The modern diagnosis for children of ADHD, Autism, and ODD are useful tools with many effective strategies and treatments to help cure them, or at least manage them well. There is an older concept in psychology that is also helpful to keep in mind when dealing with a child who has some conduct and behavioral issues.
Often children do pick battles of wills and create unnecessary beliefs about competition with peers and even parents. Aspects of society even encourage this in ways. Still, the child is generally seeking love and understanding and certainly needs to learn cooperation as a tool to engage the world with. This is where the balancing act begins. Neither being too strict or lenient is ultimately very useful. Being curious who your child is and allowing them to tell you who they are in ways that are not challenged or dismissed is often vital. These connections can be created by time spent “being” with your children, instead trying too hard to make them “do” or “learn” something.
I know this is not always a popular take on how to correct children. Our society often stresses giving orders to others, and we are in the habit of doing that towards children. In turn, the child often “dismisses” us in some form, which hurts our ego and sense of authority. I would say there are ways to let the child know that you do have feelings and can feel vulnerable to their “willful” behavior. This gives them a chance to be compassionate which often is a great outlet for the humanity we all need.

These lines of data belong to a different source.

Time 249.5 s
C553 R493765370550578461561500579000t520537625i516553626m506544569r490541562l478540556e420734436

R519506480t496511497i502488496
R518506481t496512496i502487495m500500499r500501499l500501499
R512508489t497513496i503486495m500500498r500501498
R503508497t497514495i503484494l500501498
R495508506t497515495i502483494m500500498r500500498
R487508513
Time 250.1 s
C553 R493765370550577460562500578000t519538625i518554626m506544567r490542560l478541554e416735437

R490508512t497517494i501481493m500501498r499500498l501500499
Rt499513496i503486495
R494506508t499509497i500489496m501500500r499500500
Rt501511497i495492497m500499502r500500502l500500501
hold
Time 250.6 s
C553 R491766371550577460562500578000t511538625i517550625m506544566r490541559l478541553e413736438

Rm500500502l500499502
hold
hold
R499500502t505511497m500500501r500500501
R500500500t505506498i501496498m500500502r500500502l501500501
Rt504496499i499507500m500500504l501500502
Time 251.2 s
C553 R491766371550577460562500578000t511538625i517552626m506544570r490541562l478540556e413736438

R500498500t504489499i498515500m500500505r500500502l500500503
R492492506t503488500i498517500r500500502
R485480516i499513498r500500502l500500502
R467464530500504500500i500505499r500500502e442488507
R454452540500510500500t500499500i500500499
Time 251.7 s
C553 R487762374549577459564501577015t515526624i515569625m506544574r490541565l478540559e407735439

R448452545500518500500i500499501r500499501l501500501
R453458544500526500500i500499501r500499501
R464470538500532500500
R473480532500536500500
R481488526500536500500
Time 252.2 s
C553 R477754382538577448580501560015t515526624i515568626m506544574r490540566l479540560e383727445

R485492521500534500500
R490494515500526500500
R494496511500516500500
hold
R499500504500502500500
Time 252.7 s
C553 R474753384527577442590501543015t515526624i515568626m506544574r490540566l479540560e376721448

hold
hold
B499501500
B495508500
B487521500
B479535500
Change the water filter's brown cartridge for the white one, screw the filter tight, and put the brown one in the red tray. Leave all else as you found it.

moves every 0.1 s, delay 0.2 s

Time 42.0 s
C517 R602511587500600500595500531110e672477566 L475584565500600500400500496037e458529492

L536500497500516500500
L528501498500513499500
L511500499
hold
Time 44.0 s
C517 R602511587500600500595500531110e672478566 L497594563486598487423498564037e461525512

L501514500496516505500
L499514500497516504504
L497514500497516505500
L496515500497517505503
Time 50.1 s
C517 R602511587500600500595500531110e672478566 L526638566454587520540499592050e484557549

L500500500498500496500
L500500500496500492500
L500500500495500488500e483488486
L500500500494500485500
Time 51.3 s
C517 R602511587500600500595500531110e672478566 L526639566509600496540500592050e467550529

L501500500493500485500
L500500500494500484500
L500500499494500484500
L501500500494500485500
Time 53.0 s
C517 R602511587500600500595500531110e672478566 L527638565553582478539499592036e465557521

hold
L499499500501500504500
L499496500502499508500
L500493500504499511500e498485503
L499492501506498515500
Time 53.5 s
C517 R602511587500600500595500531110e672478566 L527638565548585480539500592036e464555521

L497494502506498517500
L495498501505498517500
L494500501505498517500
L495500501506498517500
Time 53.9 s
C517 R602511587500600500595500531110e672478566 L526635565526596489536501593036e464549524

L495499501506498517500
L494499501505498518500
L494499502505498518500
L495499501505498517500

Throw a protest - have you ever said to your child, "No, I'm not going to play with you. Even though I want to play fair with you, since you are being too much of a brat, it's no fun if you always change the rules so that you always win." Overall, I am expressing an attitude that I have discovered, through hard won effort in play therapy that has greatly reduced the aggression of several “willful” children in play therapy. Frankly, I found this method by accident because some children were way too “willful” for me! Lol. Each parent can adapt this general attitude toward communication methods that fit best. See your child as person who needs protection, but also courage in a society that is giving very, very mixed, and confusing messages. I hope this helps. It’s an idea for an approach to a new start.